Alex Shirazi: Do you think the trends are also a little bit faster to come and go?
Adam Yee: Yes. Yes. And one example is like Dubai chocolate. And this causes actually a really hard thing with the supply chain as well because I’ve had a lot of complaints about pistachio supply. Because of Dubai chocolate, for instance.
Adam Yee: Just the food industry can’t keep up with the virality of trends and Dubai chocolate. And, I would say even matcha are these examples of how virality increases so much demand that supply cannot keep up.
Alex Shirazi: Wow. Interesting. Thank you so much. As we begin to close out this episode, are there any last insights or call outs that you’d like to make for today?
Closing Thoughts
Adam Yee: I think those who are working in food I still think it’s a really fun industry and I think there’s still a lot to explore in food. You don’t have to do something like a vanity business, like a consumer packaged good product. I think. There are plenty of opportunities. There’s always gonna be opportunities to feed the world.
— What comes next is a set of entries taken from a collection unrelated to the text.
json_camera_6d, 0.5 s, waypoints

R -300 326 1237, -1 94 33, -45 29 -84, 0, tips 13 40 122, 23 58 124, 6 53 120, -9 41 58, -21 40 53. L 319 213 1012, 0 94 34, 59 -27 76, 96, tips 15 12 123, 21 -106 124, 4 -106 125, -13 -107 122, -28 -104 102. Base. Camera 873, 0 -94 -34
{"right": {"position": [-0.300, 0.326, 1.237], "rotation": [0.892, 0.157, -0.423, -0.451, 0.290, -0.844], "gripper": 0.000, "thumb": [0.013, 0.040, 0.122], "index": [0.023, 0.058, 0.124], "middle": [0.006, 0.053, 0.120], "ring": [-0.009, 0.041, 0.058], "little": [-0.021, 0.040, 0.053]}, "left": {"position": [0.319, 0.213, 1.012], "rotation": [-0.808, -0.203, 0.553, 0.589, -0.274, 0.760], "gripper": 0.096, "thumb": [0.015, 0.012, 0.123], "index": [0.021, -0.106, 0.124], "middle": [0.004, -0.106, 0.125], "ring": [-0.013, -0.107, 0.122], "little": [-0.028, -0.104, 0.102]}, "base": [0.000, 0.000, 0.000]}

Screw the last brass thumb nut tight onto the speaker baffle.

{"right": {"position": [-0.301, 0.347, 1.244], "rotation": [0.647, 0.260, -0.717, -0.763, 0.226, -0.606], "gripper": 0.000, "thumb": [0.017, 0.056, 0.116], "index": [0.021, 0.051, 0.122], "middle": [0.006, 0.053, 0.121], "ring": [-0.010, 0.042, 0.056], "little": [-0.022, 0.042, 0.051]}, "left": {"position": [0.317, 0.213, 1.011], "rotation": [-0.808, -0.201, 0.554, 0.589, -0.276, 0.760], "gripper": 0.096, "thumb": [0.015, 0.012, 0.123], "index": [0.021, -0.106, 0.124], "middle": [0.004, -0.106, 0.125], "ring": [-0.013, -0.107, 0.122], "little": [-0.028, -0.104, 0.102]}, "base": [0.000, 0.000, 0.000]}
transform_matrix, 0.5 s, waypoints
Adam Yee: I’m looking more on the science side of things which I think there’s still a lot we don’t know. And I think with just the changes in the world today, there’s always gonna be things to figure out with anything in food whether it’s the crop or the ingredient or the consumer bag is good.
Adam Yee: Other than that, I help anyone in food. My company is Umai Works and you can find me on LinkedIn Adam Yee I’m probably the only Adam Yee with the word food science in their in their title. But, I just like to talk and I’m very curious about anything in food and I think it is really all related at the end of the day.
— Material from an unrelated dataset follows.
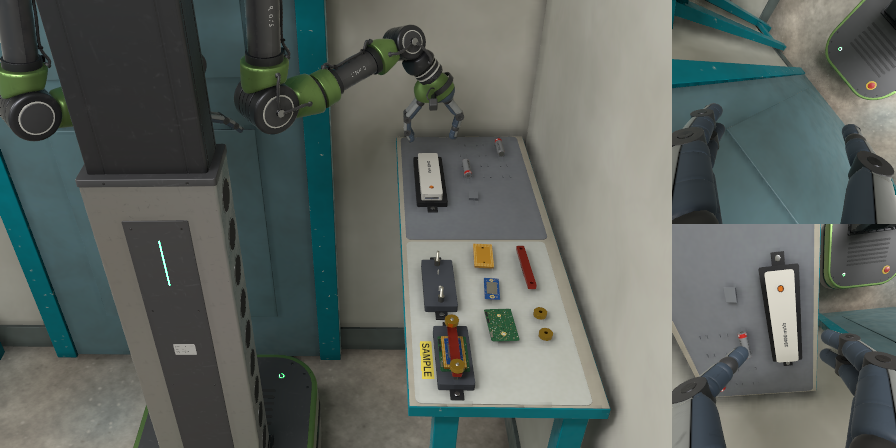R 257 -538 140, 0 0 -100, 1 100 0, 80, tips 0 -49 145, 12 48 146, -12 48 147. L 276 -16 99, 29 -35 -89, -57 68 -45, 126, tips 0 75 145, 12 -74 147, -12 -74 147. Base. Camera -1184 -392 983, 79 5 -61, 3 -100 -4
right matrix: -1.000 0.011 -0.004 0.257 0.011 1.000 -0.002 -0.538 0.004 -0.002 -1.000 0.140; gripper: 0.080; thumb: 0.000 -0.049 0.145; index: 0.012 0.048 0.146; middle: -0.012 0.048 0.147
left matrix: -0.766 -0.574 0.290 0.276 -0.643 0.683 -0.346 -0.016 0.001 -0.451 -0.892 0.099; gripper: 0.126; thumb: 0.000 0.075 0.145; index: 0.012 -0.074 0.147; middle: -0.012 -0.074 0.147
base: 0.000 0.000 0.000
Adam Yee: All these kind of in, in what I’ve learned throughout my whole time in the food industry and I’ve just. Kept on being curious about it. And the more I learned, the more I wanna learn more about it. And I’ve just realized that it’s more connected than you think. And there are nodes that you can make an impact that I think are just really cool to think about.
Alex Shirazi: Very cool. And the passion is definitely there and appreciated. Adam, thank you so much for being a guest on the show.
Adam Yee: Yeah, no problem Alex. Thanks for having me.
Alex Shirazi: This is your host, Alex Shirazi, and we look forward to seeing you on the next episode.